I'm just going to add a few more details to the paper that Stefan linked to.
First of all, the matrix $H_1$ displayed in the paper is incorrect; every element should be multiplied by a factor of $\frac{1}{8}$.
$$ H_1 = \frac{1}{8} \begin{bmatrix}
4 & 4 & 0 & 0 \\
1 & 6 & 1 & 0 \\
0 & 4 & 4 & 0 \\
0 & 1 & 6 & 1
\end{bmatrix}$$
Second, the derivation of the new face point formula for quads in the first half of the paper is confusing, so I will fill in some of the details.
The matrix $G_1 = HGH^T$ contains the 16 control points for one sub-quad of the original quad with control points $G$. The entries of $G_1$ are referred to with $q_{i,j}$. Of most interest are the elements $q_{1,1}$, $q_{1,2}$ and $q_{2,2}$, which represent control points for a corner, edge, and interior of the $4\times 4$ control point grid for the sub-quad. All the other elements have similar formulas due to the symmetry of the subdivision process.
By carrying out the matrix multiplication, we get:
$q_{2,2} = \frac{P_{1,1} +P_{3,1} +P_{3,1} +P_{3,3}}{64} + \frac{6(P_{1,2} +P_{2,1} +P_{3,2} +P_{2,3})}{64} + \frac{36P_{2,2}}{64}$
We can see from this formula that, when relocating a control point, its new location is determined by the $3\times 3$ grid of points surrounding it. Here we see that in this grid, corner points have $\frac{1}{64}$ influence, edge points have $\frac{6}{64} = \frac{3}{32}$ influence, and the center ("old") point has $\frac{36}{64} = \frac{9}{16}$ influence. These weights are consistent with the ones given at the bottom of this blog post.

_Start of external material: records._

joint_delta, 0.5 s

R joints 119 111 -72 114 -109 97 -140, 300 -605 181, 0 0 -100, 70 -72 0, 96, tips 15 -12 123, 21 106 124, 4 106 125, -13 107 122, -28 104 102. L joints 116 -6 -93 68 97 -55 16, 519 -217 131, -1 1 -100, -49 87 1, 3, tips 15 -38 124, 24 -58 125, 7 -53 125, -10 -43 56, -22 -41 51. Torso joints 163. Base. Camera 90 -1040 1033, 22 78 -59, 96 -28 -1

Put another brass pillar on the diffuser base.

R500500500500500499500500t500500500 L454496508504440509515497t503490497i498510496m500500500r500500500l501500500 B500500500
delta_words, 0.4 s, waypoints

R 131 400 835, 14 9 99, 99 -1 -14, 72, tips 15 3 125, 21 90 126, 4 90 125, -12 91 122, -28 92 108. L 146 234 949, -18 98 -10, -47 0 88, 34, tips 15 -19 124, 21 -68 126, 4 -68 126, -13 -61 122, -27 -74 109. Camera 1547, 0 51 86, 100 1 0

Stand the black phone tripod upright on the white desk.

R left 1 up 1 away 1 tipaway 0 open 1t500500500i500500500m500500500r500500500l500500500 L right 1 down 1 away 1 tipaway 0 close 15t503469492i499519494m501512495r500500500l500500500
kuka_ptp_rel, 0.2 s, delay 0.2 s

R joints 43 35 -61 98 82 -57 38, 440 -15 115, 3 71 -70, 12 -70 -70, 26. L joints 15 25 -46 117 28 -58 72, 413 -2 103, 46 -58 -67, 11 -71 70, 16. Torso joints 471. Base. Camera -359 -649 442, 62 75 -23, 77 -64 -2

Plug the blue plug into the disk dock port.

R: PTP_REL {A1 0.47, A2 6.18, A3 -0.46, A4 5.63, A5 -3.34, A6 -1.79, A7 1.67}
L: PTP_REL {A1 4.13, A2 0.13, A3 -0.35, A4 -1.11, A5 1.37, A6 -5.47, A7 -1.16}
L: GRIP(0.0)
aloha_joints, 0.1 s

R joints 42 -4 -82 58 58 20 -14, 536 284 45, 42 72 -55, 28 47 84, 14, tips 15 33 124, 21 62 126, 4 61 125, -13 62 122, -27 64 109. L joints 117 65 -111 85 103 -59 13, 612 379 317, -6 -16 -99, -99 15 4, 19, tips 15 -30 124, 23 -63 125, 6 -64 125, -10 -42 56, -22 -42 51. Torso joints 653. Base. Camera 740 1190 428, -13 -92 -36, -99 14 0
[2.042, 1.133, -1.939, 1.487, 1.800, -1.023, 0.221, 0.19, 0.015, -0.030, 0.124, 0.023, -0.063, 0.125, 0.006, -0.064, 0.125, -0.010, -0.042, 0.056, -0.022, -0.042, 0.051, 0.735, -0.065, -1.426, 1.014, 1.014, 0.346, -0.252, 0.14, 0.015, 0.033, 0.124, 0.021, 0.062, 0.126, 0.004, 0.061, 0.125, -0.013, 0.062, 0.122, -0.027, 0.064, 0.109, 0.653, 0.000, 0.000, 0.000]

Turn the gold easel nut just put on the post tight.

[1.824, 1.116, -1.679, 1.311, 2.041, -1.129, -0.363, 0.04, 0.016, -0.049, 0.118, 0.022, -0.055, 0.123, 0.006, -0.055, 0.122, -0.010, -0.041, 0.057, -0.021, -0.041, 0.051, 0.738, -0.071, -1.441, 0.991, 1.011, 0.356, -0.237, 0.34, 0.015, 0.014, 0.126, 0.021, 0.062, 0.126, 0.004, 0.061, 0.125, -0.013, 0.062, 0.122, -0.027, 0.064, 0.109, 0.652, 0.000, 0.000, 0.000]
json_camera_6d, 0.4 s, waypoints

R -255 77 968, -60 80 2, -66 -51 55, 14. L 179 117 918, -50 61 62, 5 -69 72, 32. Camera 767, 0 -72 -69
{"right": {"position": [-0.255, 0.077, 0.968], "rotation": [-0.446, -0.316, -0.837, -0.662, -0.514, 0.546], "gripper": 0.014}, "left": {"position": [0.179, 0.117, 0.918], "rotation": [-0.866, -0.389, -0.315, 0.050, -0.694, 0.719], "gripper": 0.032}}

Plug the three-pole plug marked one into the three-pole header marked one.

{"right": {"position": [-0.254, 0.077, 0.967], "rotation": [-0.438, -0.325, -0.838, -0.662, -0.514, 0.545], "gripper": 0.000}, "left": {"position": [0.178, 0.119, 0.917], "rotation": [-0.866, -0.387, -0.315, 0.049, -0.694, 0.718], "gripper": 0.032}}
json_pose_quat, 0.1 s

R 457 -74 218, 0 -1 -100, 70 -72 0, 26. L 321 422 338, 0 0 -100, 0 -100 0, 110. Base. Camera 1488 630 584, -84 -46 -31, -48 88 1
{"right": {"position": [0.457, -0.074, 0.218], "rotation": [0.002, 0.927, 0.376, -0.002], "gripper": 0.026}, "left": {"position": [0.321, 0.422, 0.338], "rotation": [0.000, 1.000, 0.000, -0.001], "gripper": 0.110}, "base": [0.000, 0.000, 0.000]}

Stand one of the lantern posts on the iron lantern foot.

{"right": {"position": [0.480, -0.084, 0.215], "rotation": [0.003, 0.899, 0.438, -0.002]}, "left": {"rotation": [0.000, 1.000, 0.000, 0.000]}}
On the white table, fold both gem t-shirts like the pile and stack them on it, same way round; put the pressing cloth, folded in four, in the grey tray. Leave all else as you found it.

With a bit of rearranging, we get:
$q_{2,2} = \frac{1}{4} \big[ \frac{1}{4}(\frac{P_{1,1} + P_{1,2} + P_{2,1} + P_{2,2}}{4} + \frac{P_{1,2} + P_{2,2} + P_{1,3} + P_{2,3}}{4} + \frac{P_{2,1} + P_{2,2} + P_{3,2} + P_{3,1}}{4} + \frac{P_{2,2} + P_{2,3} + P_{3,2} + P_{3,3}}{4}) + 2\frac{1}{4}(\frac{P_{1,2} + P_{2,2}}{2} + \frac{P_{2,1} + P_{2,2}}{2} + \frac{P_{2,3} + P_{2,2}}{2} + \frac{P_{3,2} + P_{2,2}}{2}) + P_{2,2}\big]$
The first term is merely the average of the four surrounding face points; in other words, it is $F$. The second term is the average of the four surrounding edge midpoints multiplied by $2$; in other words, it is $2R$. Finally, $P_{2,2}$ is simply the original control point $P$.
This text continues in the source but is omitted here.